In my case, as a massage therapist showed me during a rather dispiriting bodywork session, overcompensating for an injury in my right big toe has led to a habit of standing with my weight in my left foot. My right hip tends to thrust out and my right shoulder hikes closer to my ear, which explains why my right hip resists pigeon pose.
In a private room at a yoga studio where she also leads group classes, Hanna-certified somatic educator Lisa Sack sounded incredibly happy as she coaxed my right arm down by my side onto the cushioned table. "That's right, your shoulder's coming down," she said in her calming whisper. She took my wrist and told me to think of my arm as a baker's rolling pin, guiding it through tiny arm rotations to bring my shoulder all the way down onto the table. "Try less. Breathe more," she said often through our session. When it was over, I felt oddly aglow and weightless. "Like a happy, colorful starfish...made of jelly," I found myself saying.

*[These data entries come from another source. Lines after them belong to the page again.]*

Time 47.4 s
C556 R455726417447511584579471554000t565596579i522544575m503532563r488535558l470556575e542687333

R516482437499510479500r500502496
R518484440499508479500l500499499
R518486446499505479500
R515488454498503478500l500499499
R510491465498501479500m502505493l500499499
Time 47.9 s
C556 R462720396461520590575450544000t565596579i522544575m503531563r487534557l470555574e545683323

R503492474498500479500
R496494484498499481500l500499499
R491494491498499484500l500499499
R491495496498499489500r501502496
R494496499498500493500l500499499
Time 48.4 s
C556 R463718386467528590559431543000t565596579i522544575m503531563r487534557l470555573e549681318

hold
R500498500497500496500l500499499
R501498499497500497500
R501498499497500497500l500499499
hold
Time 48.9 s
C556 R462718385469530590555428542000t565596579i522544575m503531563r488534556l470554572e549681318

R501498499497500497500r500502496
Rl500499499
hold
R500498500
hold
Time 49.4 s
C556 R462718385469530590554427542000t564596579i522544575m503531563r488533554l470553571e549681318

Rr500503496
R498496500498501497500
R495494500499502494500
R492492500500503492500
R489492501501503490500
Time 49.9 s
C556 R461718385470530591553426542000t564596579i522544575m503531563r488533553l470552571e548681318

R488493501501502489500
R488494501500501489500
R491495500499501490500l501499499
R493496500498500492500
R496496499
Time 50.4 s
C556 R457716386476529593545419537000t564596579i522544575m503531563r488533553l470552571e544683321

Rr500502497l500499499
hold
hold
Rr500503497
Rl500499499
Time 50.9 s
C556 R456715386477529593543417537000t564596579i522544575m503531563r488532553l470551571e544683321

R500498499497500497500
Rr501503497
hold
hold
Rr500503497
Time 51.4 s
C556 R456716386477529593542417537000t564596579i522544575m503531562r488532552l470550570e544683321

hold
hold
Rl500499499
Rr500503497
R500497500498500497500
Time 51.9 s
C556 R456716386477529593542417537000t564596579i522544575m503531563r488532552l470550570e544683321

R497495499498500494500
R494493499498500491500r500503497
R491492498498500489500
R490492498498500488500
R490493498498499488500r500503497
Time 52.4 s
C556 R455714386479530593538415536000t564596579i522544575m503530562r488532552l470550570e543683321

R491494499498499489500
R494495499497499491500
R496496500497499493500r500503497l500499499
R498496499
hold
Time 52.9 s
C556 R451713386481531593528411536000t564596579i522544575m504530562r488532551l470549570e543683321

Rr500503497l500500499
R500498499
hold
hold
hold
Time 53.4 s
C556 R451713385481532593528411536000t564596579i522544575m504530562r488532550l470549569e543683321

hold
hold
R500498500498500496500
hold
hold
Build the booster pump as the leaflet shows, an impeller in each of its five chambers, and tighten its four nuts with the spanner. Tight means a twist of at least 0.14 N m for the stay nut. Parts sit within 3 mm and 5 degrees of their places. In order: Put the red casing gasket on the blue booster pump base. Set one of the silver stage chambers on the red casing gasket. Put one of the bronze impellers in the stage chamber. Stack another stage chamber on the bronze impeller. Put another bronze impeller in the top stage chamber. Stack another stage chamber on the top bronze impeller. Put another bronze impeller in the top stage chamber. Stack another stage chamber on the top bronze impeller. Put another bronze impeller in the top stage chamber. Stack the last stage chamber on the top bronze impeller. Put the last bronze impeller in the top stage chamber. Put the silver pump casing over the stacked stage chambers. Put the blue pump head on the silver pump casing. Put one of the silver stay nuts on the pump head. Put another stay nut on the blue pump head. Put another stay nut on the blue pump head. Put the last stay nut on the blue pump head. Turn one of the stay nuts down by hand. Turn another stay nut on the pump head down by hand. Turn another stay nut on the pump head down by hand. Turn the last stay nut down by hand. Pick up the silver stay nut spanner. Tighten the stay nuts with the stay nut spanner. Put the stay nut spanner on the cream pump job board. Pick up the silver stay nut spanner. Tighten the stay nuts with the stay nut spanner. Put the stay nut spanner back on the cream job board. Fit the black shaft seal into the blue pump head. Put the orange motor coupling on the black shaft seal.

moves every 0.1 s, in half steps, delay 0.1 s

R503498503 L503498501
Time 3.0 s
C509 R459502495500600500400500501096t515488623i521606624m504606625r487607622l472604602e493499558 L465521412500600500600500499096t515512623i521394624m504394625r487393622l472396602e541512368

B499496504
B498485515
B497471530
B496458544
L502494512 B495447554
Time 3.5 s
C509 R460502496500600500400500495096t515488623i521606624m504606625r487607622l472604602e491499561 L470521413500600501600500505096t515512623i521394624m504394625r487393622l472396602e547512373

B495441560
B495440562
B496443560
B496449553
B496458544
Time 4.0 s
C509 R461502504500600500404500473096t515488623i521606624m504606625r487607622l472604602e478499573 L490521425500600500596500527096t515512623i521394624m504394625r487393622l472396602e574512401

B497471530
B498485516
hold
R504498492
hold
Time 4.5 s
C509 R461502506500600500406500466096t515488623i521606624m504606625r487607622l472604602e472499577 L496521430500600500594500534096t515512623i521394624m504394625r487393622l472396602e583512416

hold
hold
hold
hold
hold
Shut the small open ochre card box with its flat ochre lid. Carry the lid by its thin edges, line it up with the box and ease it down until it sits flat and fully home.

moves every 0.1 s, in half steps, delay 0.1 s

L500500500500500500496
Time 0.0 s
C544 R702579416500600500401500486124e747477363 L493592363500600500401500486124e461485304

"People tend to come because they're having physical trouble," Sack said. "Then we start working, and things change. After some time, they say, 'I'm going to graduate school,' or 'I'm quitting my job,' or 'I'm getting out of this relationship.' "
My posture is tight and hunched as ever. But I've also been paying closer attention, which means that I can slow my breathing and gently roll my shoulders down and away from the Dark Vise of the moment.